I have a main screen with a query whose processing takes over a minute to perform it on all of the data, but seconds for incremental changes after that. Each row returned has a detail screen associated with it, and the users have a requirement to be able to move to a detail screen, update a record, and return to the main screen without continually incurring the heavy query penalty each time they return to the main screen. Business also has a requirement that the database of record is normalized. (Denormalizing and precomputing is good, but you run into problems when the feed updates.) Do you...

A. keep a Nosql (say... redis) cache, precompute, and perform two commits? This adds a non-trivial amount of complexity keeping them in sync, not including watching for jobs from outside feeds that can update at any time. This isn't bad for a simple system, or a system with a lot of engineers, but it's non-trivial to get right and easy to find out a bug after the fact.

B. Keep it all in the session? This has its own problems: if using an ORM, you're going to be increasing your memory load per user substantially. Otherwise, you're having to keep a separate data structure around and marshal/unmarshal, creating an additional complexity layer, and I haven't seen a great way to do this.

C. Keep a single page application and implement a polling mechanism behind the scenes to keep the information fresh? With a system like Ember or Angular, this may not be trivial but it's not terrible either, and I'd argue it's superior to a redis cache.

I know that I can provide a better user experience by prefetching. I don't know how to do this with progressive enhancement.

No one stops you from doing polling as an enhancement to a working HTML-only version. However, "single-page" has absolutely nothing to do with this, and neither do client-side MVC frameworks. I mean, there are not a prerequisite to do polling, merely your choice.
Perhaps I misunderstand you. How would you implement the requirements above?
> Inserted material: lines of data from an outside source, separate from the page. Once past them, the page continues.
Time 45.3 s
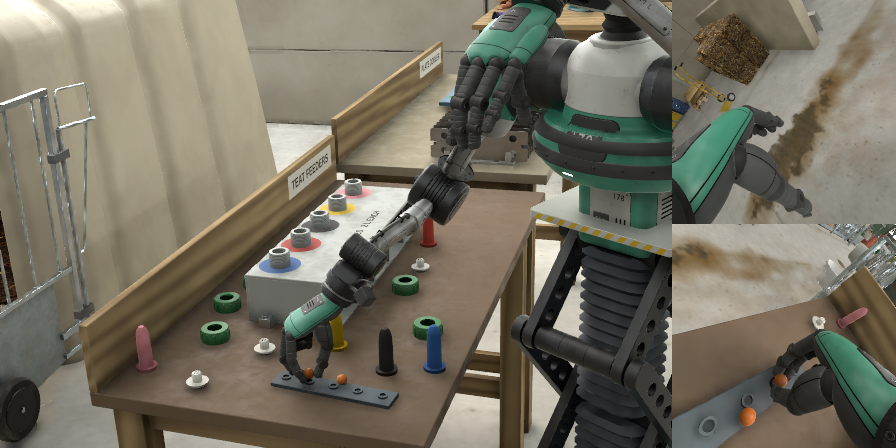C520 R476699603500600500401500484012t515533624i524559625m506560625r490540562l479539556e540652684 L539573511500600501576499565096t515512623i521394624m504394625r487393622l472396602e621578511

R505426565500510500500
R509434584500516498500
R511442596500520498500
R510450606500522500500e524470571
How would you move to a detail screen and back in an HTML only solution that, most importantly, does not require rerunning the query each time?

And most importantly, you've now created two code paths, both of which need testing, both of which require maintenance, and one of which (in a web application) will never be used. What's the ROI?

Now, for some domains (say, e-commerce), progressive enhancement is the right way to go. I've done it. For web applications, which are the extension of client-server applications designed for a limited captive audience (employees), I don't see the ROI.